Eligibility Criteria
Inclusion
- Key
- Have a primary Diagnostic and Statistical Manual of Mental Disorders Fifth Edition Text Revised (DSM-5-TR) diagnosis of MDD without psychotic features confirmed by Structured Clinical Interview for DSM 5 Disorders, Clinical Trials Version (SCID 5 CT) at screening (this may be a first or recurrent episode).
- Participant's current major depressive episode must be confirmed by independent assessment.
- The symptoms of the current MDD episode have been present for more than 4 weeks prior to the Screening Visit, but no longer than 12 months prior to the Screening Visit.
- Have a MADRS total score of 25 or higher at Screening and Baseline.
- A change in MADRS total score between Screening and Baseline of ≤20%.
- Key
Exclusion
- Have failed 2 or more courses of antidepressant treatment at sufficient doses for at least 6 to 8 weeks for the current MDD episode.
- Currently or in the past year have been diagnosed with a personality disorder per the DSM-5-TR or in the past 3 years have been diagnosed with any of the following DSM-5-TR disorders: anorexia nervosa, bulimia nervosa, or binge eating disorder. Participants with comorbid generalized anxiety disorder, social anxiety disorder, simple phobias, or panic disorder for whom MDD is considered the primary diagnosis are not excluded.
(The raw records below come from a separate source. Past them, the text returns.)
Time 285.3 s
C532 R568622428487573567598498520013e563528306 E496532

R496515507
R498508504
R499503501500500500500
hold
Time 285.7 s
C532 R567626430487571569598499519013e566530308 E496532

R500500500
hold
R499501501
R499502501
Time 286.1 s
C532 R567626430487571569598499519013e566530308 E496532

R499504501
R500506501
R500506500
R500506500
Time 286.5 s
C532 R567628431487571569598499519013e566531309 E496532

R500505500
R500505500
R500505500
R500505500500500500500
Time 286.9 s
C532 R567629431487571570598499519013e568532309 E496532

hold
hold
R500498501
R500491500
- Have a lifetime diagnosis of bipolar 1 or 2, schizophrenia, schizoaffective, schizophreniform, obsessive compulsive disorder, or post-traumatic stress disorder (PTSD).
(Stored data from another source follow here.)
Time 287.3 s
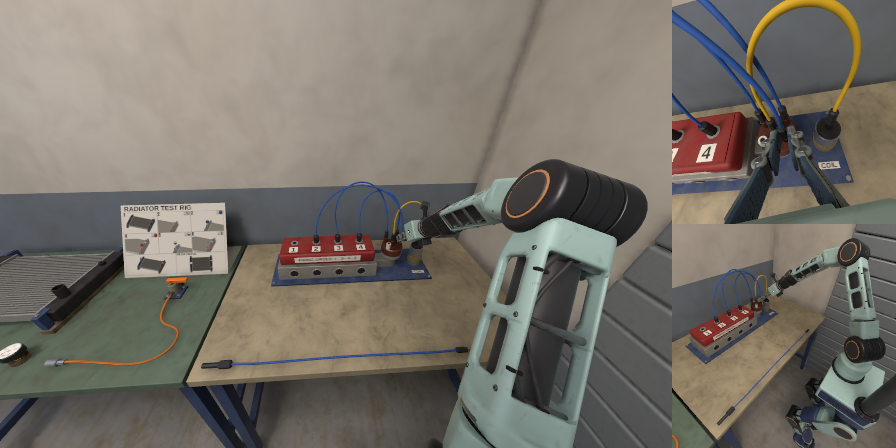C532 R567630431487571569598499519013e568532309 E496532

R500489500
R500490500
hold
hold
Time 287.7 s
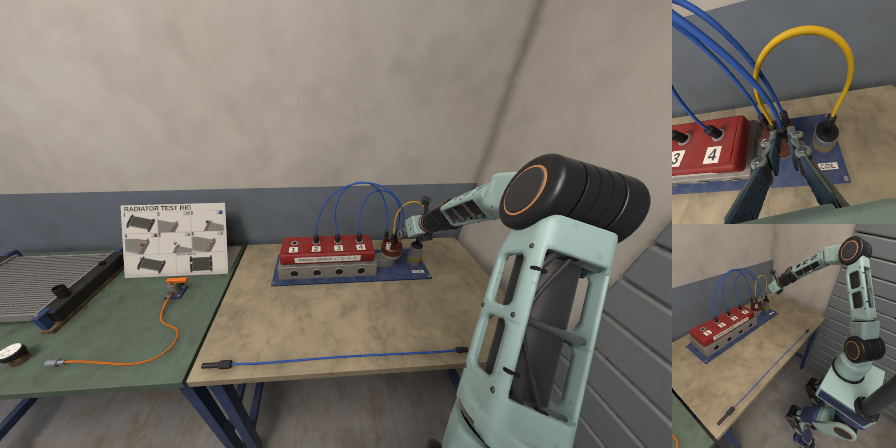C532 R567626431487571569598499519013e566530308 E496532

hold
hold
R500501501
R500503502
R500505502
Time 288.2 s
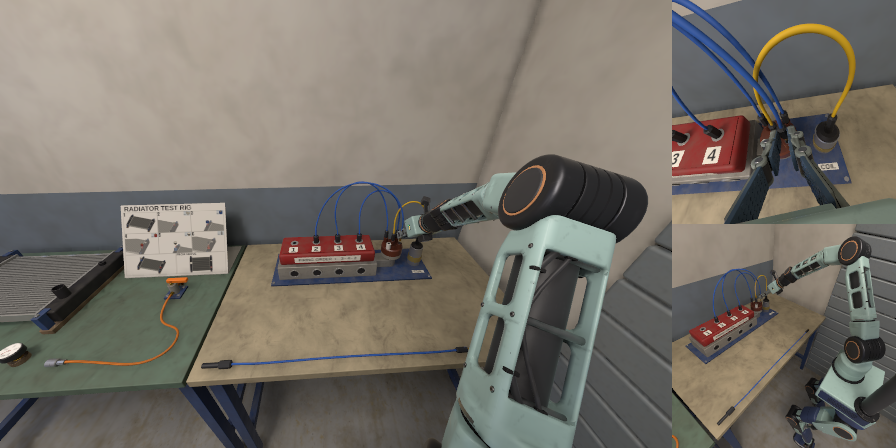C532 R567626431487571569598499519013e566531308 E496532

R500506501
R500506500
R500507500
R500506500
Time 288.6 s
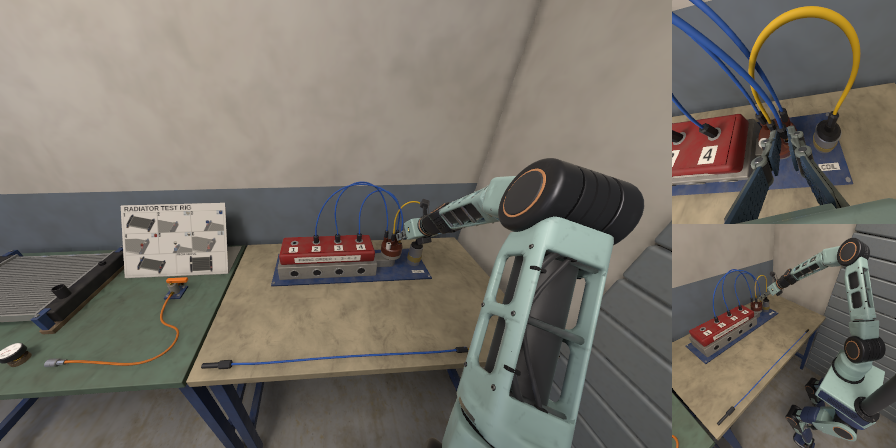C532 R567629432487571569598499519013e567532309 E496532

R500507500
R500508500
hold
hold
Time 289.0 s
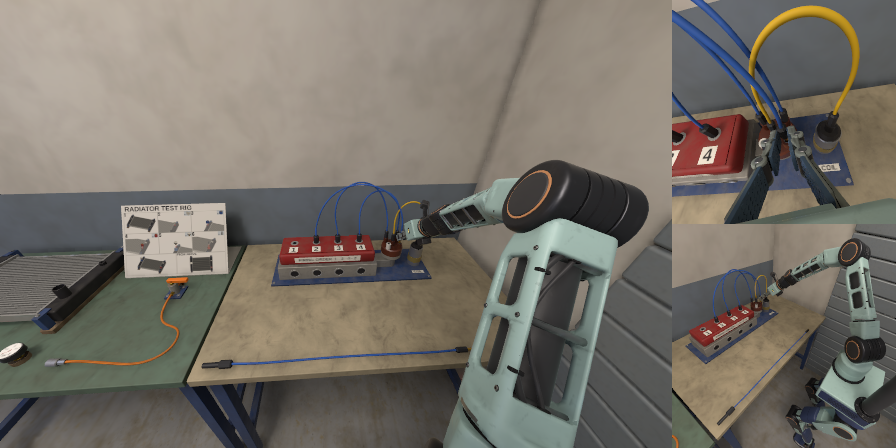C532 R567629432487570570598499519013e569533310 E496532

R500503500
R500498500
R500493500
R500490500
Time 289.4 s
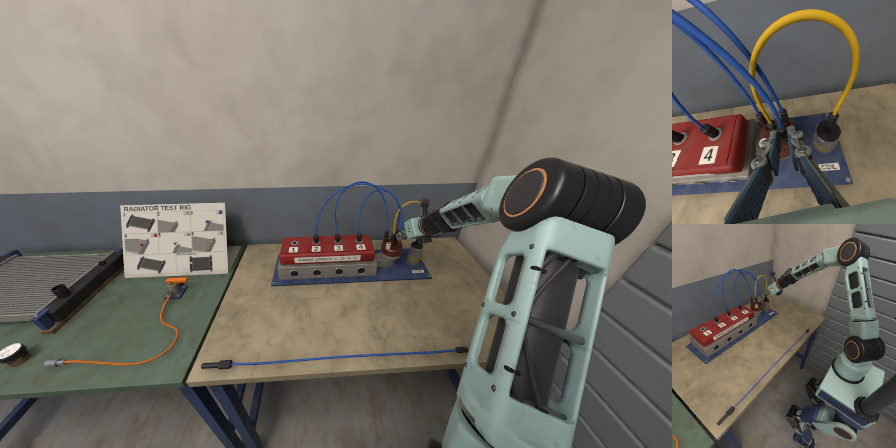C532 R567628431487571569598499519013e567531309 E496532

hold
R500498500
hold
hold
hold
- Have moderate to severe substance or alcohol use disorder, per DSM-5-TR criteria, within the 12 months prior to screening (excluding nicotine).
- Are actively suicidal (eg, any suicide attempts within the past 12 months) or are at serious suicidal risk as indicated by any current suicidal intent, including a plan, as assessed by the Columbia Suicide Severity Rating Scale (C-SSRS) (score of "YES" on suicidal ideations Item 4 or 5 within 3 months prior to Visit 1 \[Screening\]) and/or based on clinical evaluation by the Investigator; or are homicidal, in the opinion of the Investigator. Participants who are currently hospitalized for MDD symptoms or suicidality are not allowed into the study. If there is a recent history (within 3 months of screening) of hospitalization due to MDD symptoms, the participant should be discussed with the Medical Monitor for eligibility.
Key Trial Info
Start Date :
December 21 2023
Trial Type :
INTERVENTIONAL
Allocation :
ESTIMATED
End Date :
March 1 2026
Estimated Enrollment :
332 Patients enrolled
Trial Details
Trial ID
NCT06058039
Start Date
December 21 2023
End Date
March 1 2026
Last Update
December 9 2025
Active Locations (71)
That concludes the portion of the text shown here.